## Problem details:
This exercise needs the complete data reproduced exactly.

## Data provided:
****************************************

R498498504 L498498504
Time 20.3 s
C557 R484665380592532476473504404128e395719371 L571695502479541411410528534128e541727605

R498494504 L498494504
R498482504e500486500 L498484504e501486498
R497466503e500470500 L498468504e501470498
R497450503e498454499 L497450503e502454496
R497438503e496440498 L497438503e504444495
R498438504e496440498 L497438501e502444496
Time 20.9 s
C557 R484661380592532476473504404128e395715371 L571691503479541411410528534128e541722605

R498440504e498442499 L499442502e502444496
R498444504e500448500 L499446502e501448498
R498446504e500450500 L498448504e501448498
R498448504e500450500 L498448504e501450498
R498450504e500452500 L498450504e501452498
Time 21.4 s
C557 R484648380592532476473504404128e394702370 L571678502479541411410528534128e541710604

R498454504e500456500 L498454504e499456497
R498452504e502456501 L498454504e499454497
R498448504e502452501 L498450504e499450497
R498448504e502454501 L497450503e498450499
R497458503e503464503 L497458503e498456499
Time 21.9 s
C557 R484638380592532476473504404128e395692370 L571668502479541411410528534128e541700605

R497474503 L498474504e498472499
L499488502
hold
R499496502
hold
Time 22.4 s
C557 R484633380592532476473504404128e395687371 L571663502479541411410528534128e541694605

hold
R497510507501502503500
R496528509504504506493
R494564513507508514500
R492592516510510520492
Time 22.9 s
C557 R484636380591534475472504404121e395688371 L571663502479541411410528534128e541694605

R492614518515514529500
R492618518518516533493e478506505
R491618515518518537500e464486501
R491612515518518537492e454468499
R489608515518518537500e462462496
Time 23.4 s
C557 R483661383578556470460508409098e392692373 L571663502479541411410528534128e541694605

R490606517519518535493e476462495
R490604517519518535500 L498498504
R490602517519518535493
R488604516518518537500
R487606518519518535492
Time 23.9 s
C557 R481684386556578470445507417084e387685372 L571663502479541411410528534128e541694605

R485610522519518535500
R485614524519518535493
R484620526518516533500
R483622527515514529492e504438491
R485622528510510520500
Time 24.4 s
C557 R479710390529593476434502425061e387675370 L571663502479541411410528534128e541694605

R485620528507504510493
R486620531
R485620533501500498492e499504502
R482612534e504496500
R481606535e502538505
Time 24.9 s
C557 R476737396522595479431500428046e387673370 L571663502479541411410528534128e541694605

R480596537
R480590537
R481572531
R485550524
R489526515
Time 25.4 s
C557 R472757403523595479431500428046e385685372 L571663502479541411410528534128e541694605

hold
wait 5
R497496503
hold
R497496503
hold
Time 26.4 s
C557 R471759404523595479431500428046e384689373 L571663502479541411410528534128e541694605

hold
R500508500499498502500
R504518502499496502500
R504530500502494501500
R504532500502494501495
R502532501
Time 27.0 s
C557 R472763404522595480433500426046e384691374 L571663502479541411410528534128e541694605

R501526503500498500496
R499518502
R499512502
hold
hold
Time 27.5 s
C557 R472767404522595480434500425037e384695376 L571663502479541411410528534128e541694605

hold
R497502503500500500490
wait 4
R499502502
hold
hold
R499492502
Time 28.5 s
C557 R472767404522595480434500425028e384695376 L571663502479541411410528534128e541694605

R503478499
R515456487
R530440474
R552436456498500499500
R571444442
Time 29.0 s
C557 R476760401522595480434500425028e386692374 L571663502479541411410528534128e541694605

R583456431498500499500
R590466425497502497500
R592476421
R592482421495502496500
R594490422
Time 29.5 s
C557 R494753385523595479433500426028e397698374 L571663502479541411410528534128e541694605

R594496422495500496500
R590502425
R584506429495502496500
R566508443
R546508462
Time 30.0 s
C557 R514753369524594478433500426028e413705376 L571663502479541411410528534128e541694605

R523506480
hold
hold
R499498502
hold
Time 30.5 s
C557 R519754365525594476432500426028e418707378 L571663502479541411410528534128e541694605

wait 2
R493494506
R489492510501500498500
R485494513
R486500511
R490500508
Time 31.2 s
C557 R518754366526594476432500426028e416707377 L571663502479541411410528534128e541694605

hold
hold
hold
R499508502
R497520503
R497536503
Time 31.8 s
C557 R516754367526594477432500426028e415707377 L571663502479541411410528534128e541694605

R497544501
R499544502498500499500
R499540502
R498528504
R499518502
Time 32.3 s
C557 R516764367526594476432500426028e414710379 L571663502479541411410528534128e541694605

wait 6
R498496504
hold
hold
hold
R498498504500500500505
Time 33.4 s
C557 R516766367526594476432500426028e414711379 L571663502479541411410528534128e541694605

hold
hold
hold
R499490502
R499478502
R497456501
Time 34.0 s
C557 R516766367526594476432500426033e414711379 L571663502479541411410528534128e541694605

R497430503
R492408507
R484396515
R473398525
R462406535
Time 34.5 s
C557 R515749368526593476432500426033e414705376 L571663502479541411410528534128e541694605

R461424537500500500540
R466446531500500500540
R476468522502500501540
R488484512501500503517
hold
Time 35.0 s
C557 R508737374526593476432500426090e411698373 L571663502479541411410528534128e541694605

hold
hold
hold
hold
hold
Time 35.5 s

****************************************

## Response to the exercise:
R498498504 L498498504
Time 20.3 s
C557 R484665380592532476473504404128e395719371 L571695502479541411410528534128e541727605

R498494504 L498494504
R498482504e500486500 L498484504e501486498
R497466503e500470500 L498468504e501470498
R497450503e498454499 L497450503e502454496
R497438503e496440498 L497438503e504444495
R498438504e496440498 L497438501e502444496
Time 20.9 s
C557 R484661380592532476473504404128e395715371 L571691503479541411410528534128e541722605

R498440504e498442499 L499442502e502444496
R498444504e500448500 L499446502e501448498
R498446504e500450500 L498448504e501448498
R498448504e500450500 L498448504e501450498
R498450504e500452500 L498450504e501452498
Time 21.4 s
C557 R484648380592532476473504404128e394702370 L571678502479541411410528534128e541710604

R498454504e500456500 L498454504e499456497
R498452504e502456501 L498454504e499454497
R498448504e502452501 L498450504e499450497
R498448504e502454501 L497450503e498450499
R497458503e503464503 L497458503e498456499
Time 21.9 s
C557 R484638380592532476473504404128e395692370 L571668502479541411410528534128e541700605

R497474503 L498474504e498472499
L499488502
hold
R499496502
hold
Time 22.4 s
C557 R484633380592532476473504404128e395687371 L571663502479541411410528534128e541694605

hold
R497510507501502503500
R496528509504504506493
R494564513507508514500
R492592516510510520492
Time 22.9 s
C557 R484636380591534475472504404121e395688371 L571663502479541411410528534128e541694605

R492614518515514529500
R492618518518516533493e478506505
R491618515518518537500e464486501
R491612515518518537492e454468499
R489608515518518537500e462462496
Time 23.4 s
C557 R483661383578556470460508409098e392692373 L571663502479541411410528534128e541694605

R490606517519518535493e476462495
R490604517519518535500 L498498504
R490602517519518535493
R488604516518518537500
R487606518519518535492
Time 23.9 s
C557 R481684386556578470445507417084e387685372 L571663502479541411410528534128e541694605

R485610522519518535500
R485614524519518535493
R484620526518516533500
R483622527515514529492e504438491
R485622528510510520500
Time 24.4 s
C557 R479710390529593476434502425061e387675370 L571663502479541411410528534128e541694605

R485620528507504510493
R486620531
R485620533501500498492e499504502
R482612534e504496500
R481606535e502538505
Time 24.9 s
C557 R476737396522595479431500428046e387673370 L571663502479541411410528534128e541694605

R480596537
R480590537
R481572531
R485550524
R489526515
Time 25.4 s
C557 R472757403523595479431500428046e385685372 L571663502479541411410528534128e541694605

hold
wait 5
R497496503
hold
R497496503
hold
Time 26.4 s
C557 R471759404523595479431500428046e384689373 L571663502479541411410528534128e541694605

hold
R500508500499498502500
R504518502499496502500
R504530500502494501500
R504532500502494501495
R502532501
Time 27.0 s
C557 R472763404522595480433500426046e384691374 L571663502479541411410528534128e541694605

R501526503500498500496
R499518502
R499512502
hold
hold
Time 27.5 s
C557 R472767404522595480434500425037e384695376 L571663502479541411410528534128e541694605

hold
R497502503500500500490
wait 4
R499502502
hold
hold
R499492502
Time 28.5 s
C557 R472767404522595480434500425028e384695376 L571663502479541411410528534128e541694605

R503478499
R515456487
R530440474
R552436456498500499500
R571444442
Time 29.0 s
C557 R476760401522595480434500425028e386692374 L571663502479541411410528534128e541694605

R583456431498500499500
R590466425497502497500
R592476421
R592482421495502496500
R594490422
Time 29.5 s
C557 R494753385523595479433500426028e397698374 L571663502479541411410528534128e541694605

R594496422495500496500
R590502425
R584506429495502496500
R566508443
R546508462
Time 30.0 s
C557 R514753369524594478433500426028e413705376 L571663502479541411410528534128e541694605

R523506480
hold
hold
R499498502
hold
Time 30.5 s
C557 R519754365525594476432500426028e418707378 L571663502479541411410528534128e541694605

wait 2
R493494506
R489492510501500498500
R485494513
R486500511
R490500508
Time 31.2 s
C557 R518754366526594476432500426028e416707377 L571663502479541411410528534128e541694605

hold
hold
hold
R499508502
R497520503
R497536503
Time 31.8 s
C557 R516754367526594477432500426028e415707377 L571663502479541411410528534128e541694605

R497544501
R499544502498500499500
R499540502
R498528504
R499518502
Time 32.3 s
C557 R516764367526594476432500426028e414710379 L571663502479541411410528534128e541694605

wait 6
R498496504
hold
hold
hold
R498498504500500500505
Time 33.4 s
C557 R516766367526594476432500426028e414711379 L571663502479541411410528534128e541694605

hold
hold
hold
R499490502
R499478502
R497456501
Time 34.0 s
C557 R516766367526594476432500426033e414711379 L571663502479541411410528534128e541694605

R497430503
R492408507
R484396515
R473398525
R462406535
Time 34.5 s
C557 R515749368526593476432500426033e414705376 L571663502479541411410528534128e541694605

R461424537500500500540
R466446531500500500540
R476468522502500501540
R488484512501500503517
hold
Time 35.0 s
C557 R508737374526593476432500426090e411698373 L571663502479541411410528534128e541694605

hold
hold
hold
hold
hold
Time 35.5 s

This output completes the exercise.